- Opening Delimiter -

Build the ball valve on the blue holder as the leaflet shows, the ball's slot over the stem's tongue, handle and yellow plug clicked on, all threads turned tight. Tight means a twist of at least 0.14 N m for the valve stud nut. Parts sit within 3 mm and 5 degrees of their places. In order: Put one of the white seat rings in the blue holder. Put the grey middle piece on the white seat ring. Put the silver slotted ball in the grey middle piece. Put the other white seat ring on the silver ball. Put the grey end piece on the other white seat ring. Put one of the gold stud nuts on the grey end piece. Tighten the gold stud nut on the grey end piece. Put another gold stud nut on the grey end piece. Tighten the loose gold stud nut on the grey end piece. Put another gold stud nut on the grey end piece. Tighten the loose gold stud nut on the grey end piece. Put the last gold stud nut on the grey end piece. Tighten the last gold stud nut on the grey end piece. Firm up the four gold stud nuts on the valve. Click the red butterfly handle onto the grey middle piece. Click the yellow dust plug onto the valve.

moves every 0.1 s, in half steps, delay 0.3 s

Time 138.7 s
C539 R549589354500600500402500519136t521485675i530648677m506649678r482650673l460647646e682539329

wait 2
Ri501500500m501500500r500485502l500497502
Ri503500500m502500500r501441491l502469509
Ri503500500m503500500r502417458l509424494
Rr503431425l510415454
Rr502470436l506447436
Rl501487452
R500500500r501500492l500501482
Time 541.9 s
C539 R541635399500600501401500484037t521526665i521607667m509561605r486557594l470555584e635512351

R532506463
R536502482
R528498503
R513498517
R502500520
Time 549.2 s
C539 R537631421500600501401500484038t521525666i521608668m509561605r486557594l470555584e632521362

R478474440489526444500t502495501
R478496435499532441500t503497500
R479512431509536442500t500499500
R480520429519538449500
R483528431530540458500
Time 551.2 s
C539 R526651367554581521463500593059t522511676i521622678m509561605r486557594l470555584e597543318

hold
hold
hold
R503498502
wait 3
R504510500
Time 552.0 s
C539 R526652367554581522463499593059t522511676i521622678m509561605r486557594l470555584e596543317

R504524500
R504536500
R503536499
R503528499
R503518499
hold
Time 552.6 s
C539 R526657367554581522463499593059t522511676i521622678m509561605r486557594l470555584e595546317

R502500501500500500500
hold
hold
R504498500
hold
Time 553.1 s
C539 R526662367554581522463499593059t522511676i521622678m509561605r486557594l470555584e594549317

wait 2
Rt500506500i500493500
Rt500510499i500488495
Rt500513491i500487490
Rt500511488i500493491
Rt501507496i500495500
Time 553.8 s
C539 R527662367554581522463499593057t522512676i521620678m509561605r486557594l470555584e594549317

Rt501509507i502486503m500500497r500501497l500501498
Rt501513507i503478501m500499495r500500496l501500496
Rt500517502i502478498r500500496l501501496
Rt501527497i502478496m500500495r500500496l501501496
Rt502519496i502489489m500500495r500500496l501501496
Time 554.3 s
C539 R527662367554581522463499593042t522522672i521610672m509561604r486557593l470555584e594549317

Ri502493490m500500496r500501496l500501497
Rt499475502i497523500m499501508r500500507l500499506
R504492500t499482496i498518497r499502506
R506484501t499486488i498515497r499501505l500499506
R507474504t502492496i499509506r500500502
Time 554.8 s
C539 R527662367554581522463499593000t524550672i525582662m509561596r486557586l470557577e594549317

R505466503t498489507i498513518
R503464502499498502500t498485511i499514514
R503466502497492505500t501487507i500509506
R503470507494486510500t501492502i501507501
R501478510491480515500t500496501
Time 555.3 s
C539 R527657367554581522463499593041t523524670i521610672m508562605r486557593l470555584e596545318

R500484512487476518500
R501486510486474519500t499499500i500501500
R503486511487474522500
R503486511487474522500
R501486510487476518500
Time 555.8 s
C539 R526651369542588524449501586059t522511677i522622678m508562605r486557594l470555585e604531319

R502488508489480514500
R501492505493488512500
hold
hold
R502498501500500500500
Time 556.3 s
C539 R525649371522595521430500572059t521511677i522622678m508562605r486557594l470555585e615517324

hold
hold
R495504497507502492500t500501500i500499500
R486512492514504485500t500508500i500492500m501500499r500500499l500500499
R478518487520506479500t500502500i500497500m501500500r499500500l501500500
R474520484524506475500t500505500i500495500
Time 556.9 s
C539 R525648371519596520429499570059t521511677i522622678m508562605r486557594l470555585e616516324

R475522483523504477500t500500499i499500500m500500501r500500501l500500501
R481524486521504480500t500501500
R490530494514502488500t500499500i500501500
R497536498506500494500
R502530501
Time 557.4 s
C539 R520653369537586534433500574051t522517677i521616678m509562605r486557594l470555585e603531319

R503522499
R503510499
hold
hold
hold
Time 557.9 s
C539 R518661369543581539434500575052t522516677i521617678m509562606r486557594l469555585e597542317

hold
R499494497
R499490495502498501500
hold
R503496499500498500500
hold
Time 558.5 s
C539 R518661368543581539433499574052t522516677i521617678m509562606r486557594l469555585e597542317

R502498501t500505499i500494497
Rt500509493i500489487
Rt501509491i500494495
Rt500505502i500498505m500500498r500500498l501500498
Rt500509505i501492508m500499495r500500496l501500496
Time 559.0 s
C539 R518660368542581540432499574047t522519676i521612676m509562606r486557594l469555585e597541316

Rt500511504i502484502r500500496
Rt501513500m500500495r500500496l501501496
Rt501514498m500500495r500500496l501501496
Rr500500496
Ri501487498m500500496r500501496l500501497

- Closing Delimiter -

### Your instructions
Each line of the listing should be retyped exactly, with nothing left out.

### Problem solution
Build the ball valve on the blue holder as the leaflet shows, the ball's slot over the stem's tongue, handle and yellow plug clicked on, all threads turned tight. Tight means a twist of at least 0.14 N m for the valve stud nut. Parts sit within 3 mm and 5 degrees of their places. In order: Put one of the white seat rings in the blue holder. Put the grey middle piece on the white seat ring. Put the silver slotted ball in the grey middle piece. Put the other white seat ring on the silver ball. Put the grey end piece on the other white seat ring. Put one of the gold stud nuts on the grey end piece. Tighten the gold stud nut on the grey end piece. Put another gold stud nut on the grey end piece. Tighten the loose gold stud nut on the grey end piece. Put another gold stud nut on the grey end piece. Tighten the loose gold stud nut on the grey end piece. Put the last gold stud nut on the grey end piece. Tighten the last gold stud nut on the grey end piece. Firm up the four gold stud nuts on the valve. Click the red butterfly handle onto the grey middle piece. Click the yellow dust plug onto the valve.

moves every 0.1 s, in half steps, delay 0.3 s

Time 138.7 s
C539 R549589354500600500402500519136t521485675i530648677m506649678r482650673l460647646e682539329

wait 2
Ri501500500m501500500r500485502l500497502
Ri503500500m502500500r501441491l502469509
Ri503500500m503500500r502417458l509424494
Rr503431425l510415454
Rr502470436l506447436
Rl501487452
R500500500r501500492l500501482
Time 541.9 s
C539 R541635399500600501401500484037t521526665i521607667m509561605r486557594l470555584e635512351

R532506463
R536502482
R528498503
R513498517
R502500520
Time 549.2 s
C539 R537631421500600501401500484038t521525666i521608668m509561605r486557594l470555584e632521362

R478474440489526444500t502495501
R478496435499532441500t503497500
R479512431509536442500t500499500
R480520429519538449500
R483528431530540458500
Time 551.2 s
C539 R526651367554581521463500593059t522511676i521622678m509561605r486557594l470555584e597543318

hold
hold
hold
R503498502
wait 3
R504510500
Time 552.0 s
C539 R526652367554581522463499593059t522511676i521622678m509561605r486557594l470555584e596543317

R504524500
R504536500
R503536499
R503528499
R503518499
hold
Time 552.6 s
C539 R526657367554581522463499593059t522511676i521622678m509561605r486557594l470555584e595546317

R502500501500500500500
hold
hold
R504498500
hold
Time 553.1 s
C539 R526662367554581522463499593059t522511676i521622678m509561605r486557594l470555584e594549317

wait 2
Rt500506500i500493500
Rt500510499i500488495
Rt500513491i500487490
Rt500511488i500493491
Rt501507496i500495500
Time 553.8 s
C539 R527662367554581522463499593057t522512676i521620678m509561605r486557594l470555584e594549317

Rt501509507i502486503m500500497r500501497l500501498
Rt501513507i503478501m500499495r500500496l501500496
Rt500517502i502478498r500500496l501501496
Rt501527497i502478496m500500495r500500496l501501496
Rt502519496i502489489m500500495r500500496l501501496
Time 554.3 s
C539 R527662367554581522463499593042t522522672i521610672m509561604r486557593l470555584e594549317

Ri502493490m500500496r500501496l500501497
Rt499475502i497523500m499501508r500500507l500499506
R504492500t499482496i498518497r499502506
R506484501t499486488i498515497r499501505l500499506
R507474504t502492496i499509506r500500502
Time 554.8 s
C539 R527662367554581522463499593000t524550672i525582662m509561596r486557586l470557577e594549317

R505466503t498489507i498513518
R503464502499498502500t498485511i499514514
R503466502497492505500t501487507i500509506
R503470507494486510500t501492502i501507501
R501478510491480515500t500496501
Time 555.3 s
C539 R527657367554581522463499593041t523524670i521610672m508562605r486557593l470555584e596545318

R500484512487476518500
R501486510486474519500t499499500i500501500
R503486511487474522500
R503486511487474522500
R501486510487476518500
Time 555.8 s
C539 R526651369542588524449501586059t522511677i522622678m508562605r486557594l470555585e604531319

R502488508489480514500
R501492505493488512500
hold
hold
R502498501500500500500
Time 556.3 s
C539 R525649371522595521430500572059t521511677i522622678m508562605r486557594l470555585e615517324

hold
hold
R495504497507502492500t500501500i500499500
R486512492514504485500t500508500i500492500m501500499r500500499l500500499
R478518487520506479500t500502500i500497500m501500500r499500500l501500500
R474520484524506475500t500505500i500495500
Time 556.9 s
C539 R525648371519596520429499570059t521511677i522622678m508562605r486557594l470555585e616516324

R475522483523504477500t500500499i499500500m500500501r500500501l500500501
R481524486521504480500t500501500
R490530494514502488500t500499500i500501500
R497536498506500494500
R502530501
Time 557.4 s
C539 R520653369537586534433500574051t522517677i521616678m509562605r486557594l470555585e603531319

R503522499
R503510499
hold
hold
hold
Time 557.9 s
C539 R518661369543581539434500575052t522516677i521617678m509562606r486557594l469555585e597542317

hold
R499494497
R499490495502498501500
hold
R503496499500498500500
hold
Time 558.5 s
C539 R518661368543581539433499574052t522516677i521617678m509562606r486557594l469555585e597542317

R502498501t500505499i500494497
Rt500509493i500489487
Rt501509491i500494495
Rt500505502i500498505m500500498r500500498l501500498
Rt500509505i501492508m500499495r500500496l501500496
Time 559.0 s
C539 R518660368542581540432499574047t522519676i521612676m509562606r486557594l469555585e597541316

Rt500511504i502484502r500500496
Rt501513500m500500495r500500496l501501496
Rt501514498m500500495r500500496l501501496
Rr500500496
Ri501487498m500500496r500501496l500501497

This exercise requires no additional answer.